Avant d’aller plus loin.– Notez que la recette de crème pâtissière (incluse dans la frangipane) qui va suivre est très ordinaire. C’est ce que j’appelle une crème « ingrédient » (qu’on mélangera à autre chose pour constituer une garniture). Si vous voulez une crème pâtissière « fondamentale » pour faire une garniture (éclairs, millefeuilles, choux, etc.), trouvez une bonne recette de crème, telle celle de Pierre Hermé ; c’est ma préférée mais enfin, c’est comme la mousse au chocolat : il faut en essayer beaucoup avant de trouver la bonne, c’est-à-dire celle qui plaît le plus à son propre goût.

Cet avertissement préalable étant fait, allons-y. Cette recette de frangipane vaut pour une galette pour huit personnes.

I. Crème pâtissière. 1. Portez 25cl. de lait à ébullition. 2. Blanchissez 2 œufs dans 60gr. de sucre, puis ajoutez 30gr. de farine + 30gr. de Maïzena. 3. Ajoutez le lait bouillant, mélangez bien, remettez dans la casserole et sur le feu (moyen). 4. Attendez la reprise de l’ébullition sans cesser de battre jusqu’à obtenir une consistance épaisse et crémeuse. Attention, ça va très vite. 5. Conservez dans un endroit tempéré le temps de faire votre crème d’amande, en remuant de temps en temps pour éviter que la surface de la crème fige.
II. Crème d’amande. 1. Blanchissez quatre jaunes d’œufs avec 100gr. de sucre. 2. Ajoutez 150gr. de poudre d’amande et 60gr. de beurre fondu. Mélangez bien.
III. Frangipane. Mélangez la crème d’amande à la crème pâtissière. Utilisez aussitôt pour faire votre galette. Si vous avez doublé les proportions, attendez que votre reste de frangipane soit froid avant de le congeler.

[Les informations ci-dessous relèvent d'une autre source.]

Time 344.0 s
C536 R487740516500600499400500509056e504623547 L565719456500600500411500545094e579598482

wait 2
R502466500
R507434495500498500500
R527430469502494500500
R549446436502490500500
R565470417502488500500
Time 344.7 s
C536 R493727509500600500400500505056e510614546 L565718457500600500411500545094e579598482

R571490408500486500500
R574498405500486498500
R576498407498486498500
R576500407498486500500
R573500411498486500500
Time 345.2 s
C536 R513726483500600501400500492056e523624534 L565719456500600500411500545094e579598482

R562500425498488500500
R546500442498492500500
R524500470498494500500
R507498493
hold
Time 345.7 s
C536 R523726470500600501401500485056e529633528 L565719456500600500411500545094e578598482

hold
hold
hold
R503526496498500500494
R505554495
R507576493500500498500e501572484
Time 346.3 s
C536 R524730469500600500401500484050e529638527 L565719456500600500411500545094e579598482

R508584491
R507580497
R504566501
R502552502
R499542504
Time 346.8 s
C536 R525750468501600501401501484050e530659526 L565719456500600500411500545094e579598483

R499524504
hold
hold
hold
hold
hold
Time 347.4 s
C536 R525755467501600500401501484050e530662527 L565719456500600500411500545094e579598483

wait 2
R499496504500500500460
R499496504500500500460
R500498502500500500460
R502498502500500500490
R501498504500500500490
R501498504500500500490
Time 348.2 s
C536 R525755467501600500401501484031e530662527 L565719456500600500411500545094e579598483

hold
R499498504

Notez bien.– Vous pouvez conserver vos blancs d’œufs (quatre, plus un autre car il vous faut un jaune d’œuf pour dorer la galette, donc cinq au total) dans un récipient filmé (au papier cellophane, pas en Super 8) jusqu’à trois semaines au frigo (sisi, j’ai bien dit trois semaines) en attendant de vous en resservir pour un autre usage.